Serena Williams Mark Knight

The Australian Press Council’s adjudication published yesterday that the Herald Sun’s Serena Williams cartoon wasn’t racist has had many asking: if that doesn’t breach your standards, what does?

The cartoon by Mark Knight depicted Williams throwing a tantrum at the US Open last year, and was soon criticised around the world as echoing Jim Crow-era cartoons of African-Americans. But despite a near-uniform response (excluding News Corp) that the cartoon was offensive and racist, the Press Council ruled yesterday that it did not breach its standards.

It found that the cartoon was in the public interest, commenting on sportsmanship in a “significant dispute”, and that “significant latitude” can be given to cartoons in deciding whether they breach its standards:

The council considers that the cartoon uses exaggeration and absurdity to make its point but accepts the publisher’s claim that it does not depict Ms Williams as an ape, rather showing her as ‘spitting the dummy’, a non-racist caricature familiar to most Australian readers. Nonetheless, the council acknowledges that some readers found the cartoon offensive.

A spokeswoman told Crikey that she could not comment on specific cases, or on what a cartoon would need to look like in order to be found to be contributing materially to substantial offence, distress or prejudice. “The council considers complaints on a case by case basis,” she said in a statement. “As such we are not able to comment on what article or cartoon would be a breach of the council’s standards of practice in relation to race.”

The News Corp papers have taken to celebrating Knight as their latest victim of political correctness, in the same vein as the late Bill Leak, cartoonist for The Australian. The Herald Sun responded to the furore around the cartoon in a cover attacking censorship with the headline “Welcome to PC World”. Knight’s story also made the cover of an edition of Weekend Australian Magazine in January.

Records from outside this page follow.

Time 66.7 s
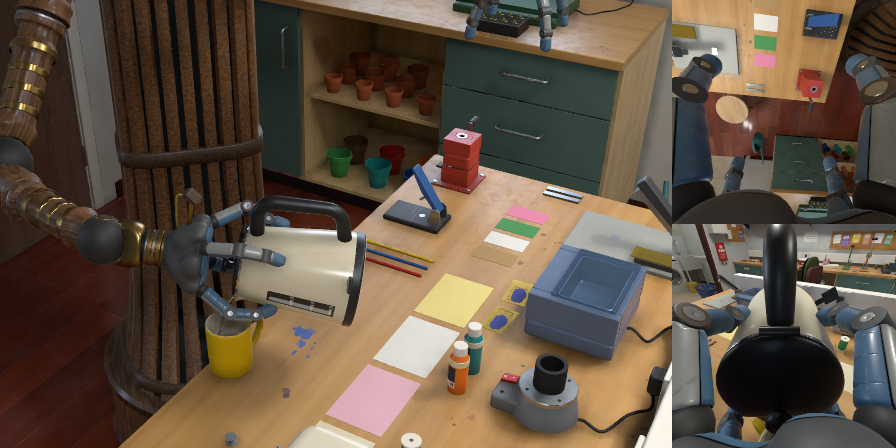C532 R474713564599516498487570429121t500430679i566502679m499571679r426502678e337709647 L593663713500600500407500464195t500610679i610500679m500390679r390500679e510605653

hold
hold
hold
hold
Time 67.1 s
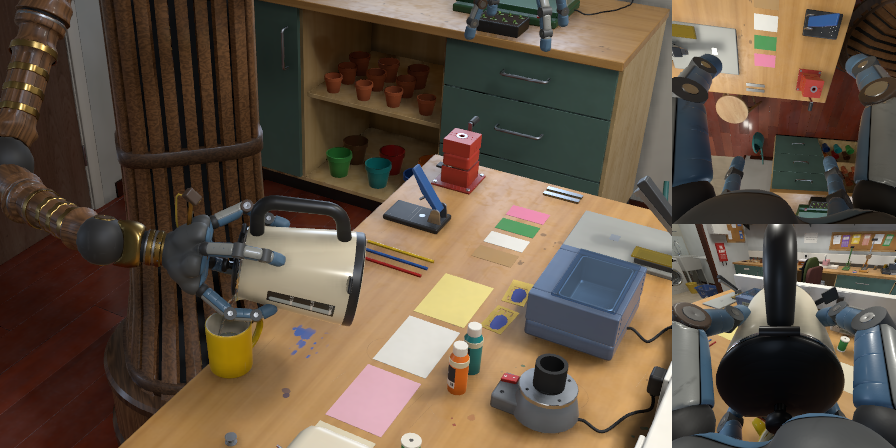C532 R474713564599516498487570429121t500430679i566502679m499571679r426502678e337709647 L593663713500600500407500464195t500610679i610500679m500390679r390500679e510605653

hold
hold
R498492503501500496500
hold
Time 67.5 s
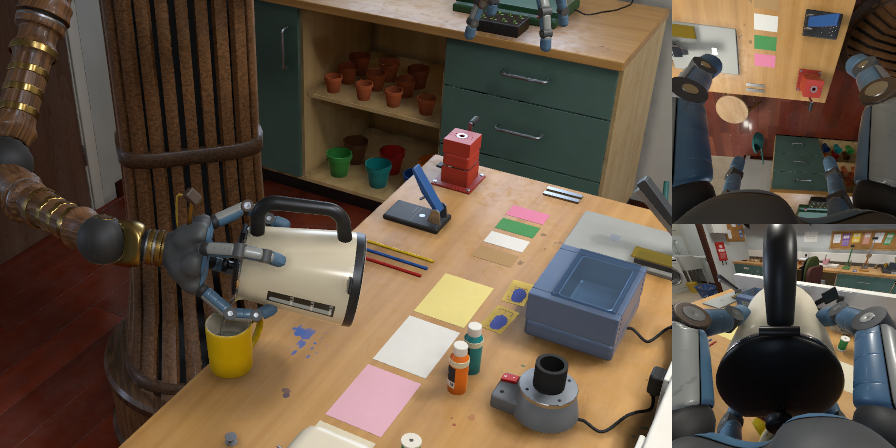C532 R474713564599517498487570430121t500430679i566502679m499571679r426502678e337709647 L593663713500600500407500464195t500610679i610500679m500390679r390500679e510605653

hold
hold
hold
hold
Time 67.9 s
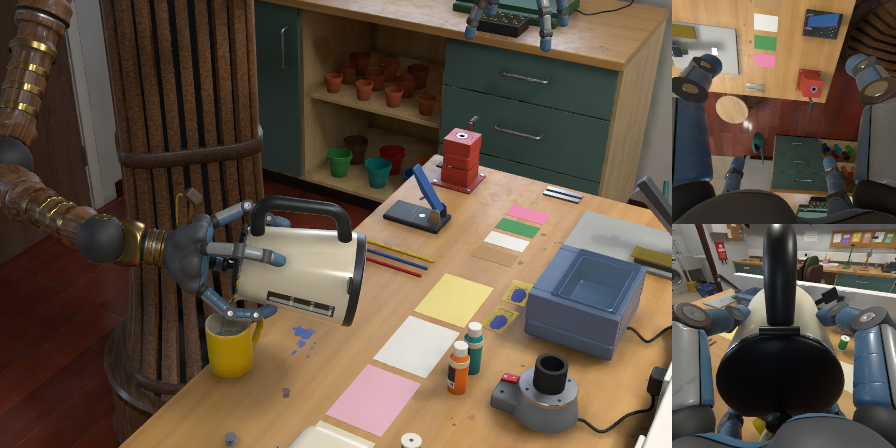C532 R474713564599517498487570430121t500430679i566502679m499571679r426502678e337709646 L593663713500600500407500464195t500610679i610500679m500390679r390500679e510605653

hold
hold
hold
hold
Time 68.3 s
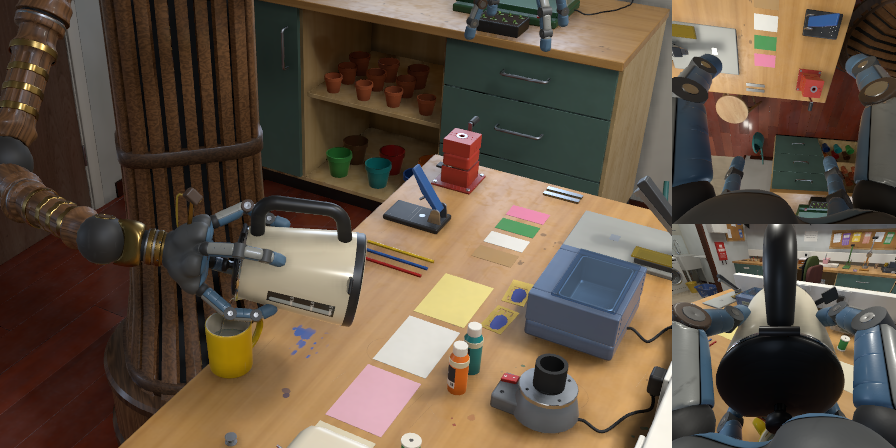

In 2016, a cartoon by Leak depicting an Indigenous father and son was the subject of more than 700 complaints to the Press Council, which decided not to adjudicate at all on the cartoon after The Australian published two opinion pieces about it. At the time, then-council chair David Weisbrot published a statement explaining the decision.

“Balancing all of these considerations, and after consulting with key complainants, the Press Council considers that the best outcome in the public interest is to promote free speech and the contest of ideas through the publication of two major op-ed pieces in The Australian, providing Indigenous perspectives on the cartoon and shedding light on the underlying issues,” Weisbrot said.

The Press Council had to go back to 2014 to find a cartoon concerning race that had been found in breach of its principles. A Glen le Lievre cartoon published in The Sydney Morning Herald, depicted a stereotypically Jewish man sitting in a chair with the Star of David on it and pointing a TV remote at an explosion in what was apparently Gaza. It sat alongside an opinion piece about the conflict in Gaza. The Press Council found that while there was a public interest in the story and cartoon, and the Israeli link to the story, there was undue emphasis on the Jewish faith:

A linkage with Israeli nationality might have been justifiable in the public interest, despite being likely to cause offence. But the same cannot be said of the implied linkage with the Jewish faith that arose from inclusion of the kippah and the Star of David.

In 2015, a cartoon (again by Leak) in The Australian that depicted destitute Indian people reacting to the UN Climate Change Conference was cleared, again, as a “an example of drawing on exaggeration and absurdity to make its point”.